Echter, veel mensen geven misschien de voorkeur aan verhaalmechanismen die geen betrekking hebben op het formele strafrechtsysteem, zoals herstelrecht en transformatieve rechtvaardigheid. Deze benaderingen zijn een proces van herstel van slachtoffers en de gemeenschap waarbij daders verantwoordelijkheid nemen voor hun daden, het erkennen van de schade die door geweld wordt aangericht, en hun houding te veranderen.

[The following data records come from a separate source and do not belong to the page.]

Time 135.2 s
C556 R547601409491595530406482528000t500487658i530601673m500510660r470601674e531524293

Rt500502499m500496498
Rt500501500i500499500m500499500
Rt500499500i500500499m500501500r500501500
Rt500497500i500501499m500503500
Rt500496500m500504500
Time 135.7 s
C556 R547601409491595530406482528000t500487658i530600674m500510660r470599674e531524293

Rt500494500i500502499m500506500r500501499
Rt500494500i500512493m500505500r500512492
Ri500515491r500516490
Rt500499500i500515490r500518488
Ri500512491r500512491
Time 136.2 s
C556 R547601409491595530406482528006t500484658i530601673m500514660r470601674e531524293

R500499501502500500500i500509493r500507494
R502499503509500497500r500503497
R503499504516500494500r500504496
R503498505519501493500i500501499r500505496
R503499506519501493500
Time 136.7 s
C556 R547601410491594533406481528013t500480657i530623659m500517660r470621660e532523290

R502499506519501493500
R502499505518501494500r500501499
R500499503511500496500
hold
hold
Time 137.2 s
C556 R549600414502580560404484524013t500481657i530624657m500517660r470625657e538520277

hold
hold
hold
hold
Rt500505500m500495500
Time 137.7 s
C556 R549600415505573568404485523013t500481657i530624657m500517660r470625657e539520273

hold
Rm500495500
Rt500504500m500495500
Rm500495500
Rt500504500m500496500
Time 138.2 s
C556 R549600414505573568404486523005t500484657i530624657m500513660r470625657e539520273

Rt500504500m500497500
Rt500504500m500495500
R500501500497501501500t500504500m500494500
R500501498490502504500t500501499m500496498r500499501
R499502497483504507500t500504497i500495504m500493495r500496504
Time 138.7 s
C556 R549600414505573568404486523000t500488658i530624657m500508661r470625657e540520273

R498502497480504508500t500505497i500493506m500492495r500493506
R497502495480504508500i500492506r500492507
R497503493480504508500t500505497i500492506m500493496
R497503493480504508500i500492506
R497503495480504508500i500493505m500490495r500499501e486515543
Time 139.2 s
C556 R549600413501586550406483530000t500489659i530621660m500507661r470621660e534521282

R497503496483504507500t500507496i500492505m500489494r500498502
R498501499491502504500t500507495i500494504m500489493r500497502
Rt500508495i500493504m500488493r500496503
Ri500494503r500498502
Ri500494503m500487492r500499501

Eindelijk, we moeten streven naar actieve interventies, inclusief educatieve initiatieven gericht op zowel de politie als het brede publiek, die het optreden van homofoob en transfoob geweld verminderen.

uiteindelijk, het transformeren van de bredere voorwaarden die dit geweld ondersteunen en voortstuwen, zal de belangrijkste manier zijn om gerechtigheid te bereiken.

Dit artikel is opnieuw gepubliceerd vanuit The Conversation onder een Creative Commons-licentie. Lees het originele artikel.